Some of those advance screenings already have been postponed, others may proceed as scheduled, but I’ve decided that it might be advisable for me not to put myself in a position in which I might contract a potentially fatal disease to write about, say, the latest Vin Diesel movie, Mr. Diesel not being an actor whose earlier cultural contributions are deeply pressed into my book of movie memories.
Yeah, it’s a long sentence but what else do you have to do in these days of social distancing and dread.
Look, I don’t mean to pick on Mr. Diesel. I think you get the point; there’s a limit to what should be risked to see a movie — any movie, really.
Now, I should point out that I’m in what’s being referred to as “the high-risk group.” I’ll be turning 77 soon. Shocked? How do you think I feel about becoming part of the population that the media refers to as “elderly?” Seems like only yesterday I was applying for Medicare.
This designation applies even though I don’t live in a nursing home or an assisted living facility and, in times that are less contagious, do not restrict myself from ordinary activities such as driving and gingerly turning pages in whatever book I happen to be reading. Mostly, I walk without falling over.
My customary regimen, by the way, does not include rigorous exercise, foods labeled “organic,” gluten-free products or total avoidance of processed sugar.
I don’t know where or when a random encounter might occur, but if you happen to see me on the street, please wave from a respectful distance of six feet. It may annoy others but any conversation we have will have to be carried out at high volumes, but such is the nature of the moment in which we live.
Besides, there’s a bright side. Think of the water we’ll conserve. How bad do you have to smell before someone can pick up your scent at six feet? Why shower every morning?
As we work our way through this crisis, I’ll do some movie reviewing. I’ll expand my reach occasionally to write about television and I’ll continue to issue reports from the depressed zone, by which I mean my psyche.
What? You’re not depressed about all this?
This is weekend one of stimulation deprivation. How do you think you’ll feel when, after two months, you've been unable to watch an NBA or NHL game or drink overpriced coffee at whatever outlet you frequent or watch a baseball game or sit comfortably in a sold-out theater or jog headlong into some leisurely walker in your favorite park?
When will you start yearning for the days when you could wait on a line at a grocery store without wondering about the person in front and behind you? When will you stop kicking yourself for not being prescient enough to invest in companies that make hand sanitizer?
For those of us in the “elderly” population, an extra degree of fear has arisen, the grim specter of becoming the victim of a Sophie’s Choice moment.
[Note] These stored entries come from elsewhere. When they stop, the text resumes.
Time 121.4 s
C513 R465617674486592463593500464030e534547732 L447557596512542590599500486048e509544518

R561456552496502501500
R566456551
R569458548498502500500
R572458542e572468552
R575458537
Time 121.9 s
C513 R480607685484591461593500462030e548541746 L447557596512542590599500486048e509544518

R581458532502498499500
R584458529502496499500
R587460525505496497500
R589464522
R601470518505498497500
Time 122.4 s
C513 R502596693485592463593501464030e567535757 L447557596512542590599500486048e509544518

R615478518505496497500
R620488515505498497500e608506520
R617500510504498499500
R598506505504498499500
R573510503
I’ve read news stories about how doctors in Italy are being forced to make life and death decisions about who gets treatment and who doesn't and that such a situation could arise on our increasingly walled-off shores.
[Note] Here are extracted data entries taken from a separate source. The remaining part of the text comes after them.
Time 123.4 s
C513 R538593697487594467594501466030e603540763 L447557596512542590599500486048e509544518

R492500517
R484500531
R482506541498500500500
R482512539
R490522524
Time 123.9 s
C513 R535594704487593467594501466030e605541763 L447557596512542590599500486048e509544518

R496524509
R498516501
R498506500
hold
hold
I imagine myself lying on a pallet (are those someone else's bloodstains?) in some vast field house that has been dedicated to housing the gravely ill. I’ve been deposited there by burly volunteers in hazmat suits.
A 34-year-old doctor, still in the middle of his medical residency, approaches. He quickly surveys what remains of my gasping body before scanning the person next to me.
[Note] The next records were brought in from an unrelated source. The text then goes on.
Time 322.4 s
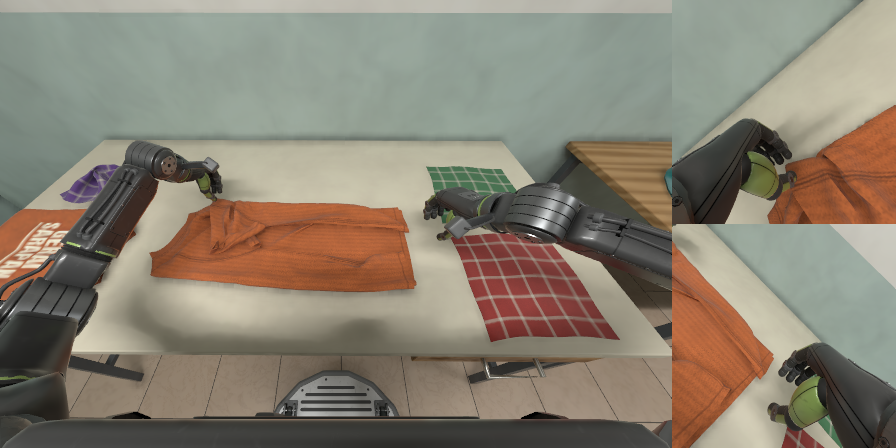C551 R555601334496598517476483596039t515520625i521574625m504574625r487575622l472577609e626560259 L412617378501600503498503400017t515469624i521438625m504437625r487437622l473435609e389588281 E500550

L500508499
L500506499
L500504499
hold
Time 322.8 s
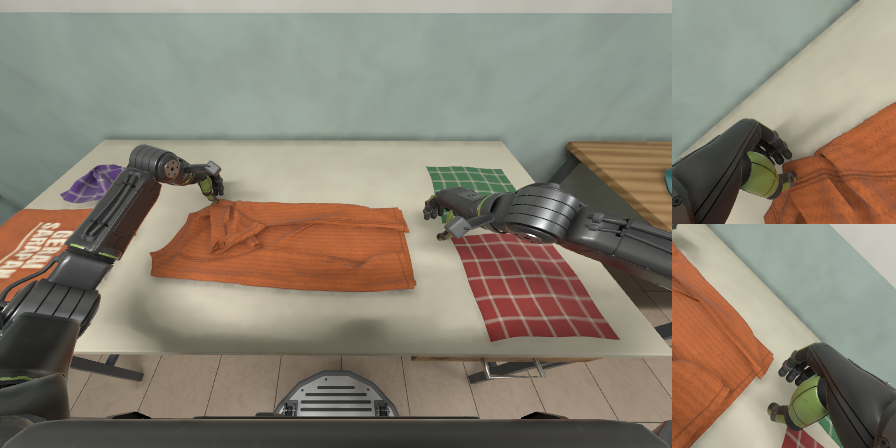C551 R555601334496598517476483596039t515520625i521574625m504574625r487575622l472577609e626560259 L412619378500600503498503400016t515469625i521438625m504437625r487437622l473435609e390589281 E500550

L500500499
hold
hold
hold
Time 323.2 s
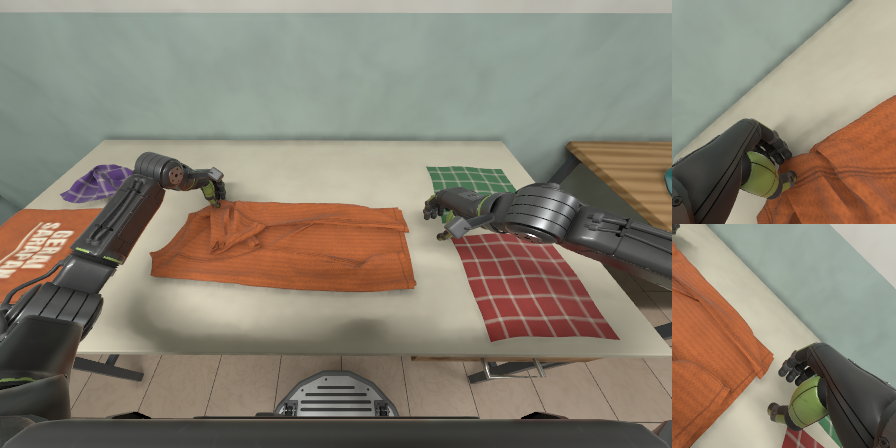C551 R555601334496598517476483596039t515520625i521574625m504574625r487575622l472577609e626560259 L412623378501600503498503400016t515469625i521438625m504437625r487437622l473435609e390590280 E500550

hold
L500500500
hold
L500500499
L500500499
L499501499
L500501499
“Background,” he says dryly, as one of the men in a hazmat suit shuffles papers.
"Well, this gentleman on the right (that’s the other guy) is a 46-year-old who works for a high-tech company, belongs to a volunteer fire department, regularly donates blood, and, by the way, is the father of 13-year-old high-achieving twins, one of whom just won a national science contest."
“And this one?” he asks, barely looking up from his phone.
“He spent most of his adult life writing about movies at a newspaper that no longer exists and now writes on-line. If he drinks, he’s partial to vodka, Polish preferably. He’s part of the cohort we call the elderly or, as we in the triage trade like to say, the "expendables."
He points at me and intones, “Non respirator.”
He uses Latin to send me to my doom because it fits his status as a newly empowered master of life and death, this aforementioned 34-year-old who’s still doing his residency.
So what’s the decisive factor here? Overall health prior to contracting the virus? An assessment of social utility? Friends in high places? Or is it age?
If it’s age, two of our presidential candidates and the current president seriously should start thinking about what happens if someone rules that they should shuffle off their mortal coils. So should Robert De Niro, Martin Scorsese, Al Pacino, and Dustin Hoffman, names I only include because I usually write about movies.
Sorry, Mery Streep, you're a septuagenarian, too.
OK, so you’re not in your 70s. Your immune system runs like that Tesla you're thinking about buying. You go to the gym. You’re so damn healthy you don't even get a flu shot. But, listen, you’ve seen enough sci-fi movies to know that the age scale will become lower and lower as the demand for treatment exceeds the resources necessary to deliver it.
The virus could get you, too, my young friends.
So, yes, be depressed. Be forlorn. Be as bored as you want about not be able to leave the house.
Where to turn? If you’re looking for something that captures the current mood, you might want to watch that half mordant, half sincere moment in David Lynch’s Eraserhead when the Lady in the Radiator sings, “In heaven everything is fine.”
Too weird?
Well, tell these are not weird times.